13.3 The rights and obligations of any individual under the terms of his office or employment with a Participating Company or Associated Company shall not be affected by his participation in the Scheme or any right which he may have to participate therein, and an individual who participates therein shall do so strictly under the terms of these Rules and shall not have any rights to compensation or damages in consequence of the termination of his office or employment with any such company for any reason whatsoever, whether lawfully or otherwise, insofar as such termination has consequences for the terms under which Options may be exercised or otherwise dealt with under these Rules or the provisions of any statute or law relating to taxation.

 

13.4 Benefits under the Scheme shall not form part of a Participant’s remuneration for any purpose and shall not be pensionable.

 

13.5 By participating in the Scheme, the Participant consents to the collection, processing, transmission and storage by the Company, in any form whatsoever, of any data of a professional or personal nature which is necessary for the purposes of introducing and administering the Scheme.
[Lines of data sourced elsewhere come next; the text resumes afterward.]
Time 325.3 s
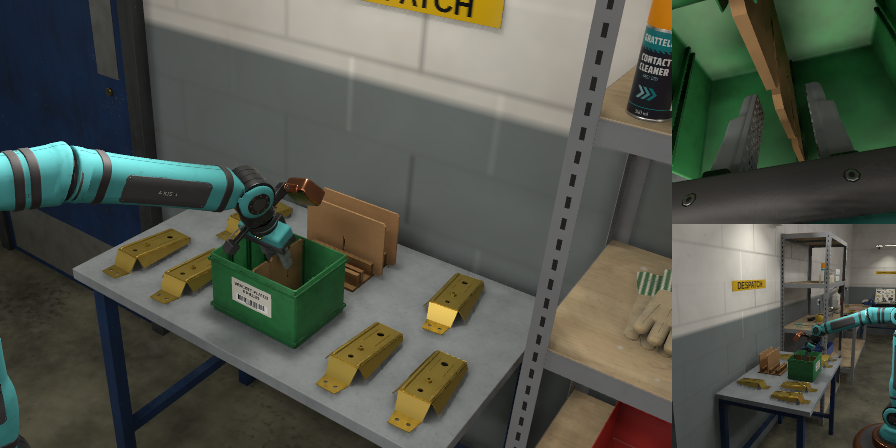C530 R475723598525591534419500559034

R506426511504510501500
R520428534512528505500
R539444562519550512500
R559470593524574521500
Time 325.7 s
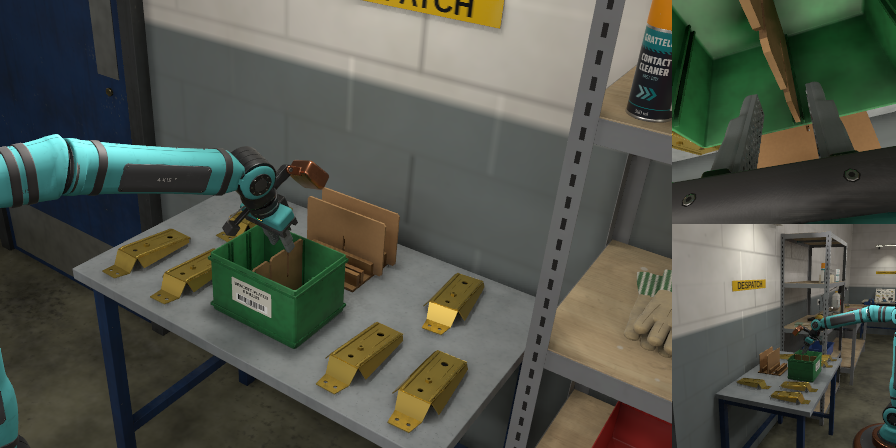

The Company may share such information with any Participating Company or Associated Company, the Trustees, its registrars, brokers, other third party administrator or any person who obtains Control of the Company or acquires the company, undertaking or part-undertaking which employs the Participant, whether within or outside of the European Economic Area.

 

13.6 These Rules shall be governed by and construed in accordance with the laws of England and Wales and the English courts shall have exclusive jurisdiction to determine any dispute which may arise out of, or in connection with, the Scheme.